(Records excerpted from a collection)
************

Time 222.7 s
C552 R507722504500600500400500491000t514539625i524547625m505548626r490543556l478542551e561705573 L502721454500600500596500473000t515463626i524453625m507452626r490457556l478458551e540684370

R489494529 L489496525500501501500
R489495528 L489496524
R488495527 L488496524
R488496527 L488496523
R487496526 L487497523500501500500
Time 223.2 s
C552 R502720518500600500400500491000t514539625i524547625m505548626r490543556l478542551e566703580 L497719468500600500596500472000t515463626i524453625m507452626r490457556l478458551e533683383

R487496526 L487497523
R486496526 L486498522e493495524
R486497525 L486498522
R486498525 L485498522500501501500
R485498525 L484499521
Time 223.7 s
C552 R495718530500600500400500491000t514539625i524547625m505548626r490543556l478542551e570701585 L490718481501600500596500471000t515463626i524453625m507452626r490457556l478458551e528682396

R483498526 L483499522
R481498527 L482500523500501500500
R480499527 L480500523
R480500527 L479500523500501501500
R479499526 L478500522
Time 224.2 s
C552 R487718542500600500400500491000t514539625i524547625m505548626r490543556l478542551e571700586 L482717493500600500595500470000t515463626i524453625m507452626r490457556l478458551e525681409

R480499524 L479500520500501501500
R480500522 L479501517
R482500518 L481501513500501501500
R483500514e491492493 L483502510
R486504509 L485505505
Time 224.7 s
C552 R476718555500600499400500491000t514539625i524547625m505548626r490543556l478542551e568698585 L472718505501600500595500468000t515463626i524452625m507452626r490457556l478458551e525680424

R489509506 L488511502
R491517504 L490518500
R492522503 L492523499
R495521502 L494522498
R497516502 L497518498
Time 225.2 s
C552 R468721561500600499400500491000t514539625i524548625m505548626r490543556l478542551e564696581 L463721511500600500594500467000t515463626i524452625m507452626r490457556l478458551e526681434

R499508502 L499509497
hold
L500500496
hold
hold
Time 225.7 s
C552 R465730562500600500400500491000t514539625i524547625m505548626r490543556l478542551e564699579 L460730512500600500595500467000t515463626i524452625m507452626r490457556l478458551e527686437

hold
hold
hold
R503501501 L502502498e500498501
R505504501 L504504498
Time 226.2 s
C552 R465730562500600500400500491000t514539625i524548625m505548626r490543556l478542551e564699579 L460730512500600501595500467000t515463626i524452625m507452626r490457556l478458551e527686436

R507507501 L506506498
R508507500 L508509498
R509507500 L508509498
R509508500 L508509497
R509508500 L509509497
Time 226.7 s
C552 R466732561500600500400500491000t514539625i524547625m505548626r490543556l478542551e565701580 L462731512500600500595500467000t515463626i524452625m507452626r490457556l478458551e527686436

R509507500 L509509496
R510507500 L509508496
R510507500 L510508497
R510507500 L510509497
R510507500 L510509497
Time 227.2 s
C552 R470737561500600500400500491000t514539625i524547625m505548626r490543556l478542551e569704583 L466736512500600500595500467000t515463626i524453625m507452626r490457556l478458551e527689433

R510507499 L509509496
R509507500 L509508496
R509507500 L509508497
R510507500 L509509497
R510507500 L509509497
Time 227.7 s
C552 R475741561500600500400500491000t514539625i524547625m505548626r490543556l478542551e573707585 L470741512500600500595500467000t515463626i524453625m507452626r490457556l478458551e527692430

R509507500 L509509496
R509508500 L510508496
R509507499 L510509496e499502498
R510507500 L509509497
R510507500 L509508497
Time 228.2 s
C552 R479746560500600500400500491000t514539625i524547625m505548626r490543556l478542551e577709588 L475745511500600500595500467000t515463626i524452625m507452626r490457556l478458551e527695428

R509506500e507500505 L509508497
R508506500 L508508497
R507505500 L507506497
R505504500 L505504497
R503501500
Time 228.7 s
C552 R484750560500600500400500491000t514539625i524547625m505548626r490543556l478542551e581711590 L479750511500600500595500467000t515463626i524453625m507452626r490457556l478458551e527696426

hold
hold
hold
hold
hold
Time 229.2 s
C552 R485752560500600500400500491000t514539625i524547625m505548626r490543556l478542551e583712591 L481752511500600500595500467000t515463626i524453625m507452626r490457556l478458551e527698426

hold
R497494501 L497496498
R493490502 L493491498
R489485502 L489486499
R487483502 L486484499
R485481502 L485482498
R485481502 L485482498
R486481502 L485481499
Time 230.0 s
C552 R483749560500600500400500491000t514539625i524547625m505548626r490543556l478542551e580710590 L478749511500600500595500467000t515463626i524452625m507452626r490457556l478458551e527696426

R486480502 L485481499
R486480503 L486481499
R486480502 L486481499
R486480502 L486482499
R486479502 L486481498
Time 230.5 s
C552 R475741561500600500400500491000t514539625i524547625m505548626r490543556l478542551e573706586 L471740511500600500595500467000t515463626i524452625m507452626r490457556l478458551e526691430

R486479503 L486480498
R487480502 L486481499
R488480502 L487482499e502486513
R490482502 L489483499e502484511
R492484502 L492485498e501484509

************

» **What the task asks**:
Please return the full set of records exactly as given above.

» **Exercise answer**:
Time 222.7 s
C552 R507722504500600500400500491000t514539625i524547625m505548626r490543556l478542551e561705573 L502721454500600500596500473000t515463626i524453625m507452626r490457556l478458551e540684370

R489494529 L489496525500501501500
R489495528 L489496524
R488495527 L488496524
R488496527 L488496523
R487496526 L487497523500501500500
Time 223.2 s
C552 R502720518500600500400500491000t514539625i524547625m505548626r490543556l478542551e566703580 L497719468500600500596500472000t515463626i524453625m507452626r490457556l478458551e533683383

R487496526 L487497523
R486496526 L486498522e493495524
R486497525 L486498522
R486498525 L485498522500501501500
R485498525 L484499521
Time 223.7 s
C552 R495718530500600500400500491000t514539625i524547625m505548626r490543556l478542551e570701585 L490718481501600500596500471000t515463626i524453625m507452626r490457556l478458551e528682396

R483498526 L483499522
R481498527 L482500523500501500500
R480499527 L480500523
R480500527 L479500523500501501500
R479499526 L478500522
Time 224.2 s
C552 R487718542500600500400500491000t514539625i524547625m505548626r490543556l478542551e571700586 L482717493500600500595500470000t515463626i524453625m507452626r490457556l478458551e525681409

R480499524 L479500520500501501500
R480500522 L479501517
R482500518 L481501513500501501500
R483500514e491492493 L483502510
R486504509 L485505505
Time 224.7 s
C552 R476718555500600499400500491000t514539625i524547625m505548626r490543556l478542551e568698585 L472718505501600500595500468000t515463626i524452625m507452626r490457556l478458551e525680424

R489509506 L488511502
R491517504 L490518500
R492522503 L492523499
R495521502 L494522498
R497516502 L497518498
Time 225.2 s
C552 R468721561500600499400500491000t514539625i524548625m505548626r490543556l478542551e564696581 L463721511500600500594500467000t515463626i524452625m507452626r490457556l478458551e526681434

R499508502 L499509497
hold
L500500496
hold
hold
Time 225.7 s
C552 R465730562500600500400500491000t514539625i524547625m505548626r490543556l478542551e564699579 L460730512500600500595500467000t515463626i524452625m507452626r490457556l478458551e527686437

hold
hold
hold
R503501501 L502502498e500498501
R505504501 L504504498
Time 226.2 s
C552 R465730562500600500400500491000t514539625i524548625m505548626r490543556l478542551e564699579 L460730512500600501595500467000t515463626i524452625m507452626r490457556l478458551e527686436

R507507501 L506506498
R508507500 L508509498
R509507500 L508509498
R509508500 L508509497
R509508500 L509509497
Time 226.7 s
C552 R466732561500600500400500491000t514539625i524547625m505548626r490543556l478542551e565701580 L462731512500600500595500467000t515463626i524452625m507452626r490457556l478458551e527686436

R509507500 L509509496
R510507500 L509508496
R510507500 L510508497
R510507500 L510509497
R510507500 L510509497
Time 227.2 s
C552 R470737561500600500400500491000t514539625i524547625m505548626r490543556l478542551e569704583 L466736512500600500595500467000t515463626i524453625m507452626r490457556l478458551e527689433

R510507499 L509509496
R509507500 L509508496
R509507500 L509508497
R510507500 L509509497
R510507500 L509509497
Time 227.7 s
C552 R475741561500600500400500491000t514539625i524547625m505548626r490543556l478542551e573707585 L470741512500600500595500467000t515463626i524453625m507452626r490457556l478458551e527692430

R509507500 L509509496
R509508500 L510508496
R509507499 L510509496e499502498
R510507500 L509509497
R510507500 L509508497
Time 228.2 s
C552 R479746560500600500400500491000t514539625i524547625m505548626r490543556l478542551e577709588 L475745511500600500595500467000t515463626i524452625m507452626r490457556l478458551e527695428

R509506500e507500505 L509508497
R508506500 L508508497
R507505500 L507506497
R505504500 L505504497
R503501500
Time 228.7 s
C552 R484750560500600500400500491000t514539625i524547625m505548626r490543556l478542551e581711590 L479750511500600500595500467000t515463626i524453625m507452626r490457556l478458551e527696426

hold
hold
hold
hold
hold
Time 229.2 s
C552 R485752560500600500400500491000t514539625i524547625m505548626r490543556l478542551e583712591 L481752511500600500595500467000t515463626i524453625m507452626r490457556l478458551e527698426

hold
R497494501 L497496498
R493490502 L493491498
R489485502 L489486499
R487483502 L486484499
R485481502 L485482498
R485481502 L485482498
R486481502 L485481499
Time 230.0 s
C552 R483749560500600500400500491000t514539625i524547625m505548626r490543556l478542551e580710590 L478749511500600500595500467000t515463626i524452625m507452626r490457556l478458551e527696426

R486480502 L485481499
R486480503 L486481499
R486480502 L486481499
R486480502 L486482499
R486479502 L486481498
Time 230.5 s
C552 R475741561500600500400500491000t514539625i524547625m505548626r490543556l478542551e573706586 L471740511500600500595500467000t515463626i524452625m507452626r490457556l478458551e526691430

R486479503 L486480498
R487480502 L486481499
R488480502 L487482499e502486513
R490482502 L489483499e502484511
R492484502 L492485498e501484509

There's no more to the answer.